Identical tiles can be seen in situ in the mausoleum of Mohi al-Din Arabi in Salhiyya, Damascus, and are briefly discussed in Arthur Millner, Damascus Tiles, 2015, p. 171. For an almost identical tile in a similar palette, see Arthur Millner, Damascus Tiles, 2015, p. 275, fig. 6.7 and also in situ at the Victoria and Albert Museum, accession nos. 660-1893 and 506 to B-1900.

26

VINES AND FLORAL SPRAYS

syria (damascus), early 17th century

heiGht: 27.2 cm Width: 26.5 cm

An underglaze-painted tile in vivid shades of cobalt blue, turquoise, black and sage green against a crisp white ground, with a design of stylised floral sprays and large vines beneath a thick, crackled transparent glaze.

A large serrated composite floral spray dominates the ground, painted in cobalt blue with white trefoil cartouches surrounding a central tulip spray within. Framing the composite flower to either side are thick curving vines painted in a vibrant turquoise hue and decorated with white spots. The vines are in two pairs, each pair fastened together by a cusped cobalt crown or “Italian clasp”. Singular serrated sage green leaves and stylised rosettes decorate the remaining crackled ground, emerging from differing points along the vine.

Part of a much bigger panel, this tile would have been connected to further identical examples to create vertical waves of large vines and stylised floral sprays. These can be seen in situ in the prayer hall of the Darwishiyya Mosque in Damascus, published in Gérard Degeorge and Yves Porter, The Art of the Islamic Tile, 2001, p. 216. For similar examples see Arthur Millner, Damascus Tiles, 2015, p. 144, fig. 4.31, p. 265, fig. 6.51; in the Metropolitan Museum of Art, gallery 460; and the Victoria and Albert Museum, number 520F-1900.

In the sixteenth century, Damascus became an important Ottoman provincial capital giving rise to new building schemes faced with tile-work.

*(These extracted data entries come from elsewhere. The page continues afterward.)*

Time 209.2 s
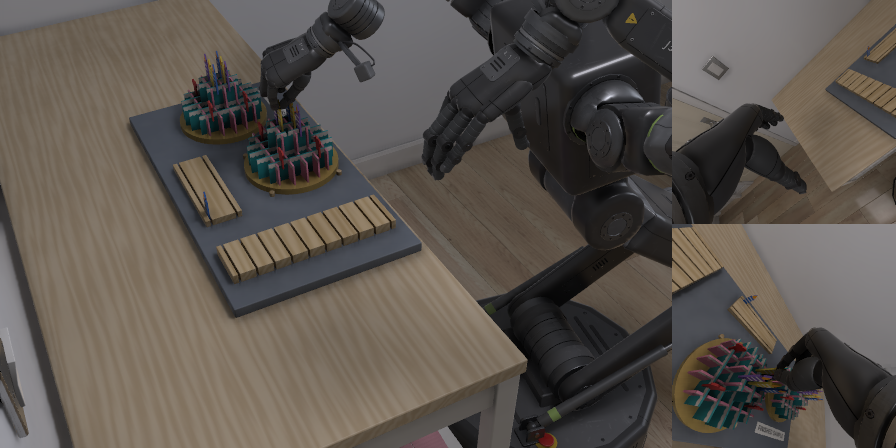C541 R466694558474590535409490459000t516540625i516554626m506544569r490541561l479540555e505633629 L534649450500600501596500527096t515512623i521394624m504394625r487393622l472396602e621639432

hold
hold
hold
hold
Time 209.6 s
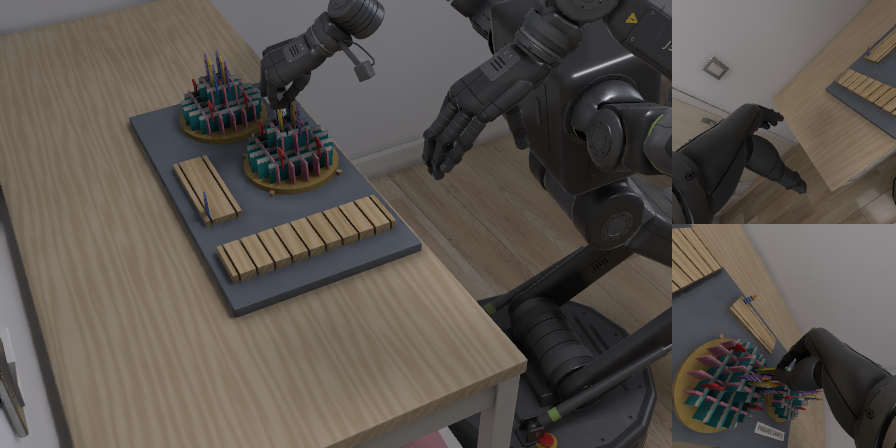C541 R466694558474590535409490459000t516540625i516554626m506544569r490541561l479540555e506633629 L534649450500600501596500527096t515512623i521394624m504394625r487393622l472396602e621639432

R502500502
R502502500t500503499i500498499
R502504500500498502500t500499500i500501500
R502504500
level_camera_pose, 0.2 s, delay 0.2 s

The designs echo Iznik patterns of the same period but are more spontaneous and exuberant, using a slightly different palette, with more emphasis on turquoise and cobalt hues in combination with sage green and aubergine. The vine motif seen here was popular in pre-Islamic antiquity, appearing on Chinese blue and white porcelain for the Islamic market, though the design in Damascus ceramics seems to have come through Iznik imitations.1 The shiny, glassy glaze with a fine crackle seen on this tile is characteristic of Damascus wares.

Provenance: Mellors & Kirk, 8 June 2021, lot 897.

Acquired by Algernon or Herbert Turnor of Lincolnshire at the beginning of the 20th century and mounted in a George V silver table frame. The silver table frame was hallmarked London 1910 and it appeared in the same sale as lot 731.

Reference: 1. Arthur Millner, Damascus Tiles, 2015, p. 138.